From a policy perspective, Sweden’s decision can be viewed as an attempt to restore balance. The government announced that in early grades, printed books should be the primary learning tool, and screen use should be age-appropriate. Significant funding has been allocated to provide physical textbooks. Beyond cognitive considerations, economic factors also played a role: maintaining and updating digital hardware is costly, while printed books have longer and more predictable life cycles.
A Global Approach
Sweden’s experience is not isolated. In the United States, after waves of “paperless schools,” some districts have reinvested in printed textbooks. In France, mobile phone use has been banned in primary and middle schools. In Finland, despite advanced digital infrastructure, printed books still play a central role in early education. In South Korea, concerns about screen addiction and cognitive fatigue among students have been raised. These developments suggest a global issue rooted in the biological limits of the human brain in processing information.
So, is there a link between declining literacy and digital tool use? Current evidence suggests a conditional, correlational relationship. Limited, purposeful, and well-designed technology use can enhance performance. However, widespread, unstructured use and the complete replacement of books and handwriting in early years correlate with declines in deep reading and analytical writing indicators—and cognitive mechanisms supporting this correlation are plausible. Sweden’s experience represents a form of “policy maturity,” where early digitalization enthusiasm gives way to data-driven analysis and attention to human cognitive limits.
Bottom Line
The future of education will likely be neither fully digital nor fully traditional. The real challenge is designing an ecosystem where technology strengthens foundational literacy rather than replacing it. If the foundations of deep reading and analytical writing are weakened, even the most advanced digital tools cannot compensate. Sweden’s experience shows that education, before being a technological issue, is fundamentally a matter of human cognition.
Sources
OECD. (2023). PISA 2022 Results (Volume I): The State of Learning and Equity in Education. Paris: OECD Publishing.

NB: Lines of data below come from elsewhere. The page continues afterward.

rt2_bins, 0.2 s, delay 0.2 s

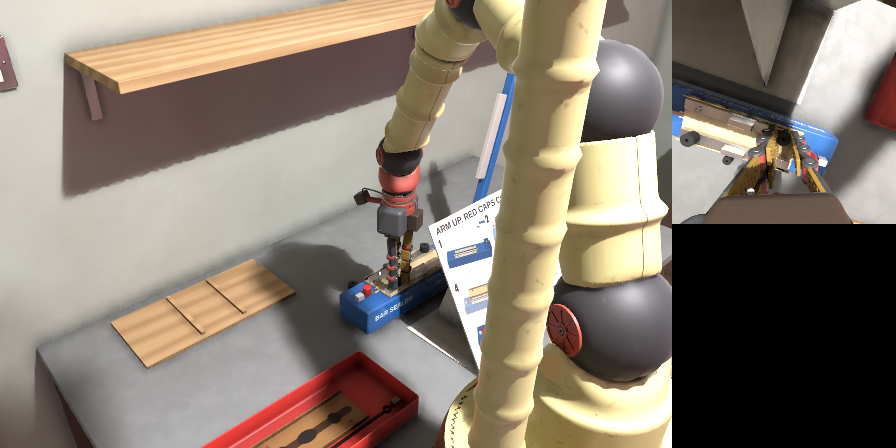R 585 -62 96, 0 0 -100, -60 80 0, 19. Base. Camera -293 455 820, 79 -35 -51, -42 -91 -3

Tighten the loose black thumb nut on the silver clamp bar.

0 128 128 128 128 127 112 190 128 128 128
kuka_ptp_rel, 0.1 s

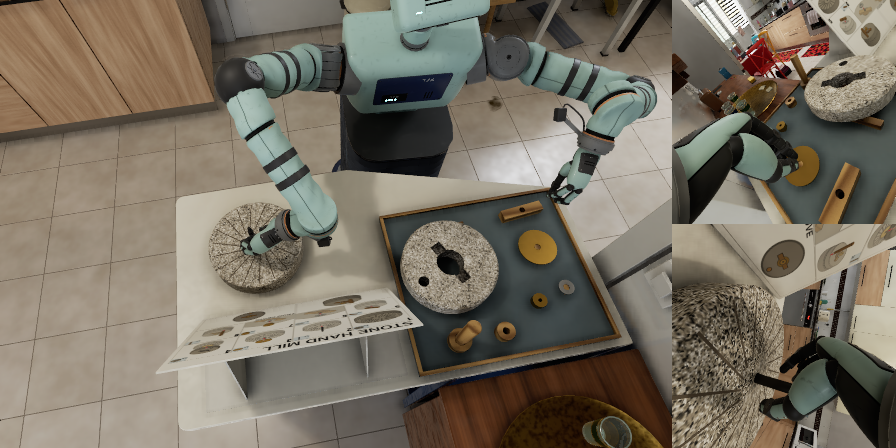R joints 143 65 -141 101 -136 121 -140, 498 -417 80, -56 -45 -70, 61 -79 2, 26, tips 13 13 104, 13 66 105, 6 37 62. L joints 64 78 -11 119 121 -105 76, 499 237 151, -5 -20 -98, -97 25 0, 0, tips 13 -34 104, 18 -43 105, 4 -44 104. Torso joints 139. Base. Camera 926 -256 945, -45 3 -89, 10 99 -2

Delgado, P., Vargas, C., Ackerman, R., & Salmerón, L. (2018). Don’t throw away your printed books: A meta-analysis on the effects of reading media on reading comprehension. Educational Research Review, 25, 23–38.
Mueller, P. A., & Oppenheimer, D. M. (2014). The pen is mightier than the keyboard: Advantages of longhand over laptop note taking. Psychological Science, 25(6), 1159–1168.
Mangen, A., Walgermo, B. R., & Brønnick, K. (2013). Reading linear texts on paper versus computer screen: Effects on reading comprehension. International Journal of Educational Research, 58, 61–68.
OECD. (2015). Students, Computers and Learning: Making the Connection. Paris: OECD Publishing.
Katzir, T., & Paré-Blagoev, E. J. (2006). Applying cognitive neuroscience research to education: The case of literacy. Educational Psychologist, 41(1), 53–61.
Carr, N. (2010). The Shallows: What the Internet Is Doing to Our Brains. W.W. Norton & Company.